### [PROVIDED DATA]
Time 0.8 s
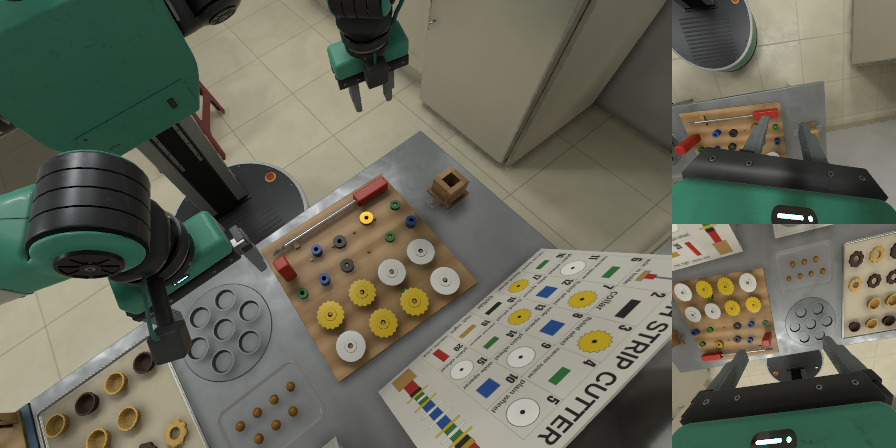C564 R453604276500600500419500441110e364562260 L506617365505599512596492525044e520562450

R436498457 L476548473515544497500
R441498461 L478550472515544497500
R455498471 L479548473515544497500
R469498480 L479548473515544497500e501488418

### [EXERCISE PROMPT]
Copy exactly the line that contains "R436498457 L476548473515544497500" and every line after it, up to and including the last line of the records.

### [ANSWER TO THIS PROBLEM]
R436498457 L476548473515544497500
R441498461 L478550472515544497500
R455498471 L479548473515544497500
R469498480 L479548473515544497500e501488418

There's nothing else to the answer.